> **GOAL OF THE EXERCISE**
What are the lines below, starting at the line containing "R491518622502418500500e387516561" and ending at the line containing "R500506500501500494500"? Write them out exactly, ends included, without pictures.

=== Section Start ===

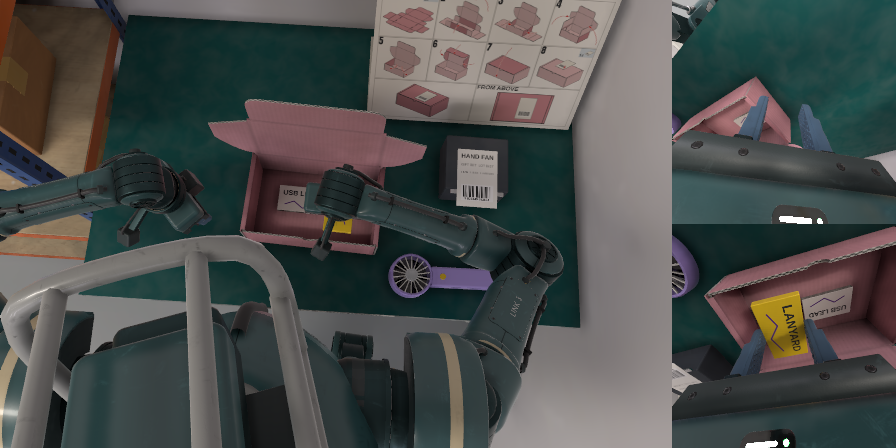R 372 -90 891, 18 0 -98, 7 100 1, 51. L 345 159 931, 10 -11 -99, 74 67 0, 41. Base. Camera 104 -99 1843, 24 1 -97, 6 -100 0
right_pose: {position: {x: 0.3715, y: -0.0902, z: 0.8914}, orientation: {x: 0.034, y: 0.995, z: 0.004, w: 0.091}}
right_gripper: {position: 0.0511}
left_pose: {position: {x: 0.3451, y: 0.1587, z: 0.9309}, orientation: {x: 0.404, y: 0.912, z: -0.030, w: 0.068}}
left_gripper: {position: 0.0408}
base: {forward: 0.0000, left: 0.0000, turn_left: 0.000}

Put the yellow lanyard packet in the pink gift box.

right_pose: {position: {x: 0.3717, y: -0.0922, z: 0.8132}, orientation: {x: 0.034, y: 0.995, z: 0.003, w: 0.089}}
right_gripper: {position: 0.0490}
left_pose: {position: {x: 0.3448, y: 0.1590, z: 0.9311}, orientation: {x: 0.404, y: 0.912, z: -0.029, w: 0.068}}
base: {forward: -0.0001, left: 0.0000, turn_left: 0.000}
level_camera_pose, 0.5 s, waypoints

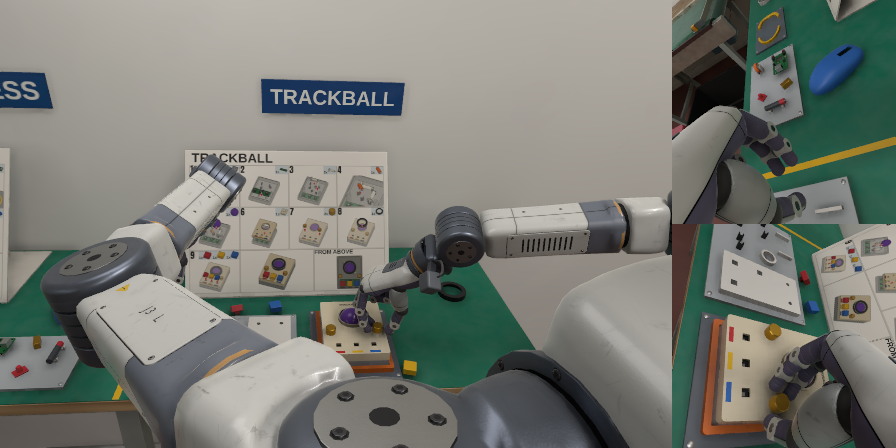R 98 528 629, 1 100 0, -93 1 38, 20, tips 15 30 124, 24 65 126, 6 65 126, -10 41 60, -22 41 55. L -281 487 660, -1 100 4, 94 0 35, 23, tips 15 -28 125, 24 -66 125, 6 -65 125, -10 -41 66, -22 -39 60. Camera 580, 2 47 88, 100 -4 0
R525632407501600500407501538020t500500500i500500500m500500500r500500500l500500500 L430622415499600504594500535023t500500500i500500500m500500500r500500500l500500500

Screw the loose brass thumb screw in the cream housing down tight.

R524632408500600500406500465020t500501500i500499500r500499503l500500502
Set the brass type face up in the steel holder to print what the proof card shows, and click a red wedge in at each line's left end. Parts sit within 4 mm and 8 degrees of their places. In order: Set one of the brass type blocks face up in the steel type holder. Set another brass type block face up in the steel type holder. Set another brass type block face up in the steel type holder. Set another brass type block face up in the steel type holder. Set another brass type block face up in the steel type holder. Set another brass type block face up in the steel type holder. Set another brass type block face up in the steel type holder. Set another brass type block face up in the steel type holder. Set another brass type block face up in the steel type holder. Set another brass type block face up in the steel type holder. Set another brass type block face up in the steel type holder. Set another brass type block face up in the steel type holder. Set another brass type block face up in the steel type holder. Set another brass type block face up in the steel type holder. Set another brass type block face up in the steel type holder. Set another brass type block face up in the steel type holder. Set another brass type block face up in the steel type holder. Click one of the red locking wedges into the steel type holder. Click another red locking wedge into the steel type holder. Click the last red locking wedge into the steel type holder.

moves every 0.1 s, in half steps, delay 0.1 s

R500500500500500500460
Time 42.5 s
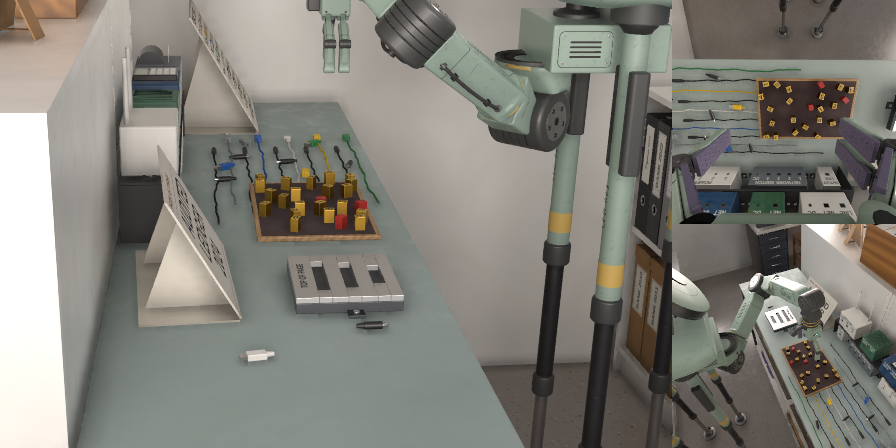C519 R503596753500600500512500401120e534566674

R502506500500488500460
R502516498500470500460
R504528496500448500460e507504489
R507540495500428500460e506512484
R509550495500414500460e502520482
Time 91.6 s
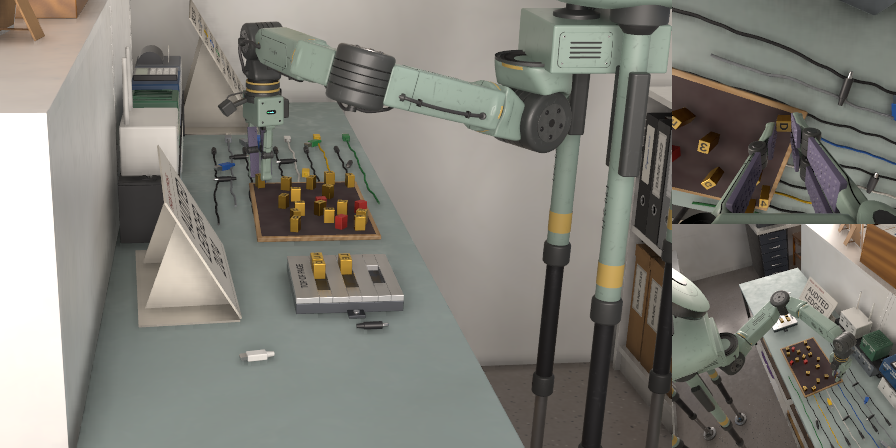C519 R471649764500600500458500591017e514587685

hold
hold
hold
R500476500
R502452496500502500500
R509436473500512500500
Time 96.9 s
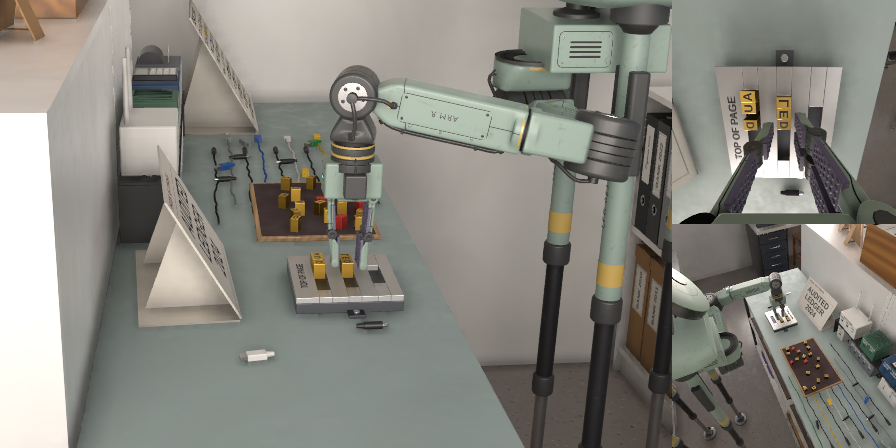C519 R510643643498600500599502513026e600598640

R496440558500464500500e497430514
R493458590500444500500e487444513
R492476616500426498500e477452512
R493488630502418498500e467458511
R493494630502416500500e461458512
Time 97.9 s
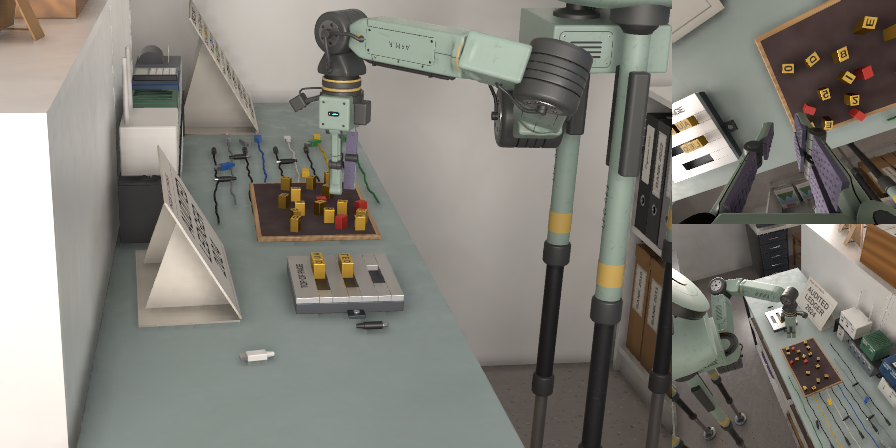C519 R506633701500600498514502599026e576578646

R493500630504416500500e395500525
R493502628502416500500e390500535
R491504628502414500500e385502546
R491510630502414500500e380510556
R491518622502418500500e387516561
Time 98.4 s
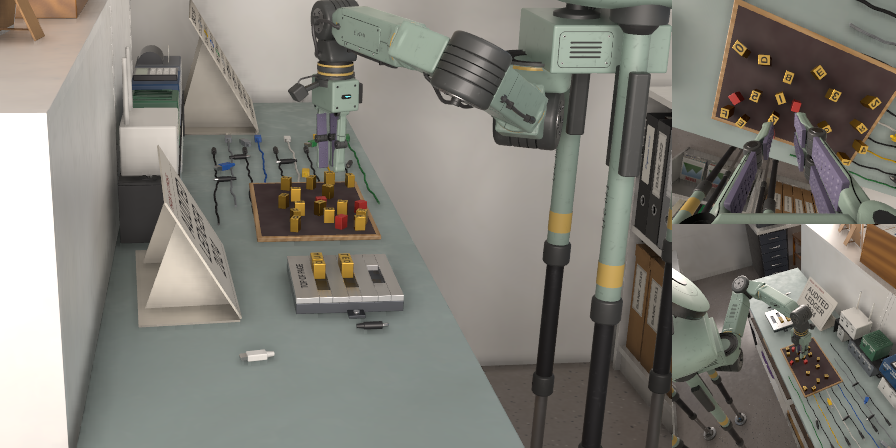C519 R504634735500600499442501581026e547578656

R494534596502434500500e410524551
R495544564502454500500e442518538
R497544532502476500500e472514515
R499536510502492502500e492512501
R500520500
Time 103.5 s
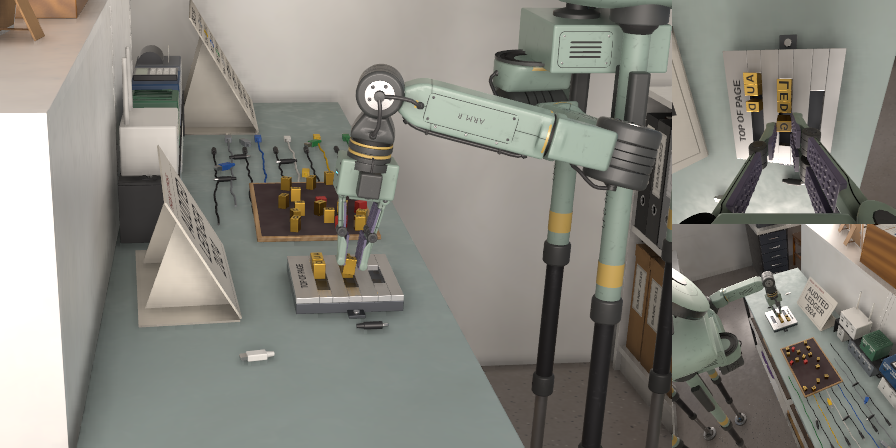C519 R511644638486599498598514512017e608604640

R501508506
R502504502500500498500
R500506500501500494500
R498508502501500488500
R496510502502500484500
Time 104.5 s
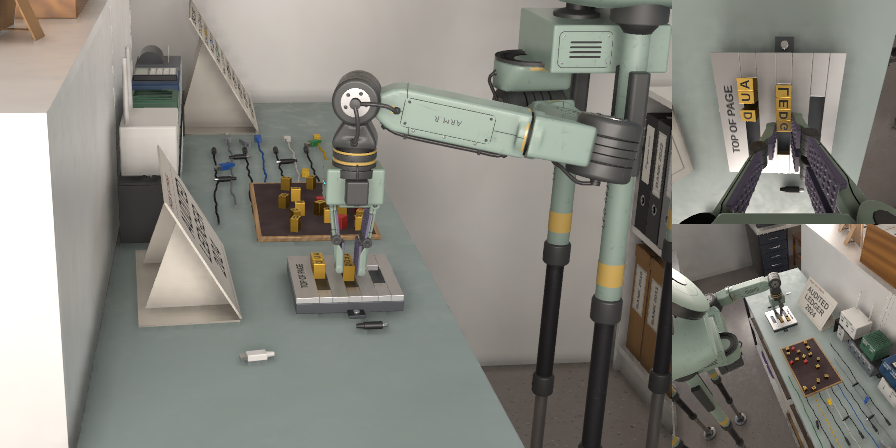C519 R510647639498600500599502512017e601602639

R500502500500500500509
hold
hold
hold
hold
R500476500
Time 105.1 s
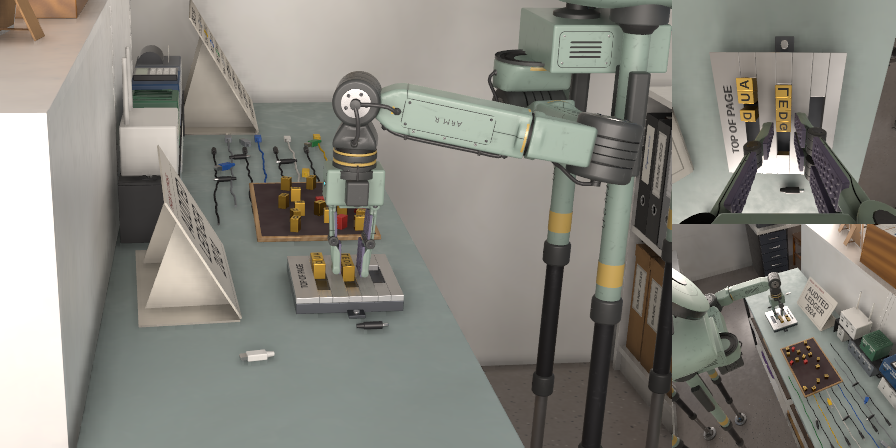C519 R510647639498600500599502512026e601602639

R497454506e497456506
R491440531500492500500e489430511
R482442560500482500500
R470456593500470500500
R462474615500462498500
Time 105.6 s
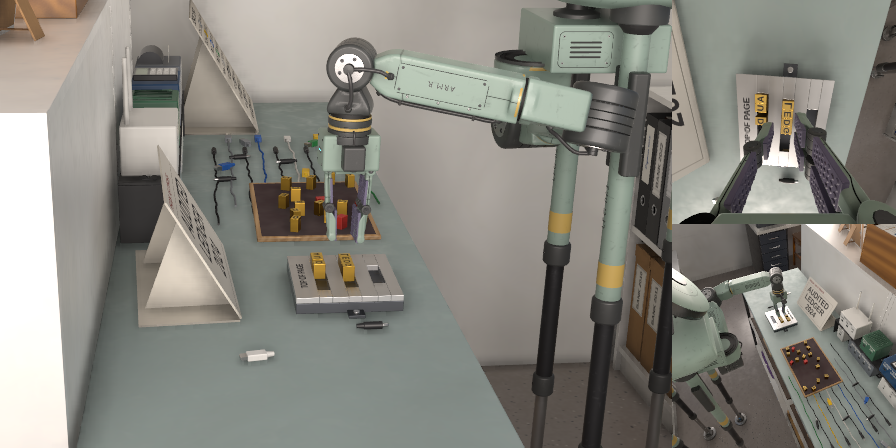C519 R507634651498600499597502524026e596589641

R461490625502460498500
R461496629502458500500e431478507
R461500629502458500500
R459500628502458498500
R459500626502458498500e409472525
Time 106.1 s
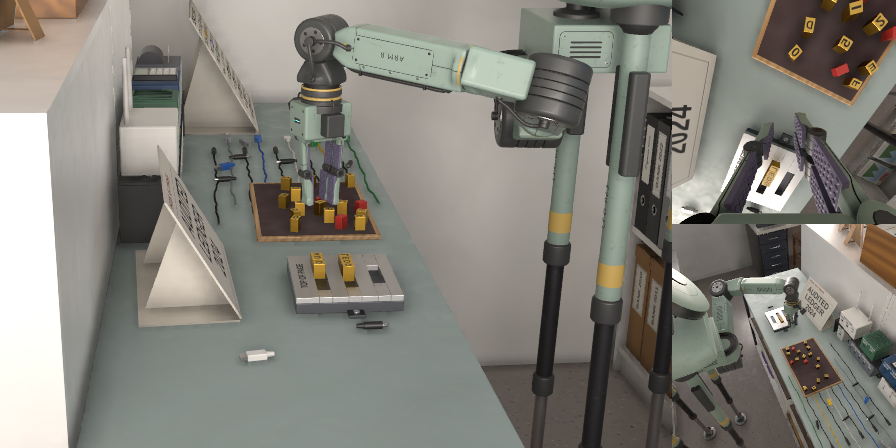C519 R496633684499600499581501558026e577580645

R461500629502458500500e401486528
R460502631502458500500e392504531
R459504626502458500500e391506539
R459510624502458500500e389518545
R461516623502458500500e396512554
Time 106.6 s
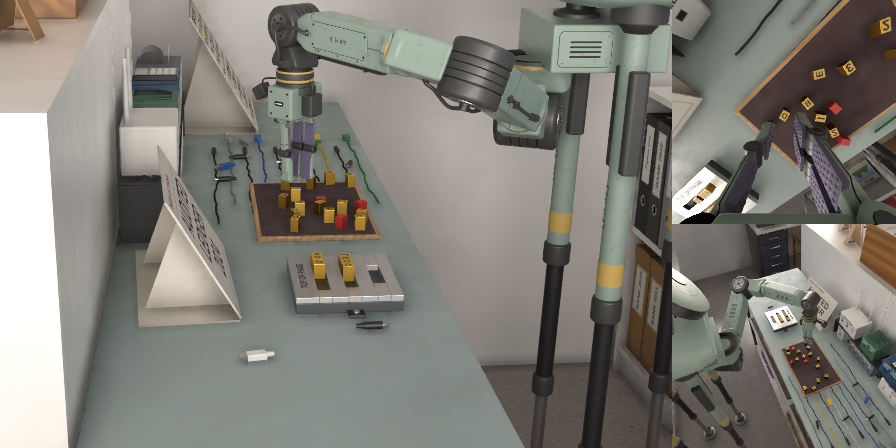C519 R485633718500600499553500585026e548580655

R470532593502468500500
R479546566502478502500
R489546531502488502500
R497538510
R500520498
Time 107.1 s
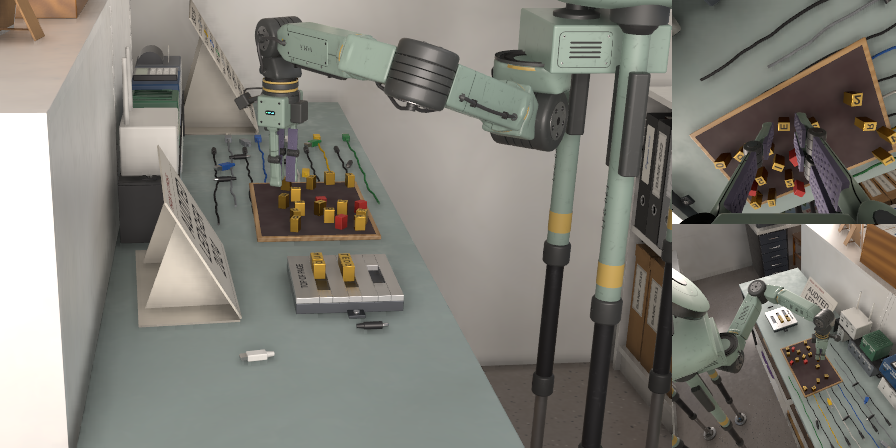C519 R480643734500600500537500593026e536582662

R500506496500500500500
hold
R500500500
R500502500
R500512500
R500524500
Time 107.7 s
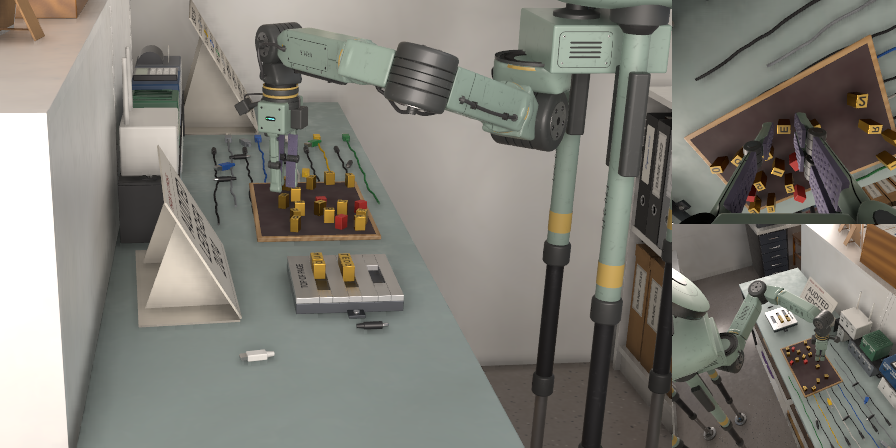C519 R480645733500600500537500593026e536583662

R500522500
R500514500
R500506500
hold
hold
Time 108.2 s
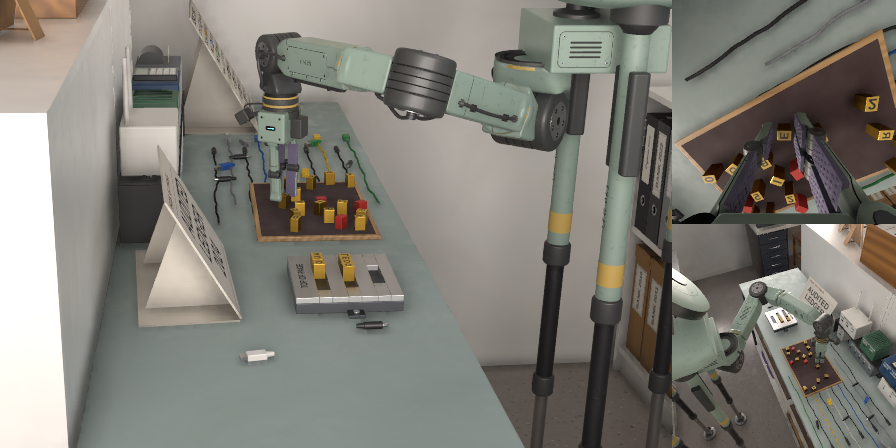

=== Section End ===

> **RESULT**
R491518622502418500500e387516561
Time 98.4 s
C519 R504634735500600499442501581026e547578656

R494534596502434500500e410524551
R495544564502454500500e442518538
R497544532502476500500e472514515
R499536510502492502500e492512501
R500520500
Time 103.5 s
C519 R511644638486599498598514512017e608604640

R501508506
R502504502500500498500
R500506500501500494500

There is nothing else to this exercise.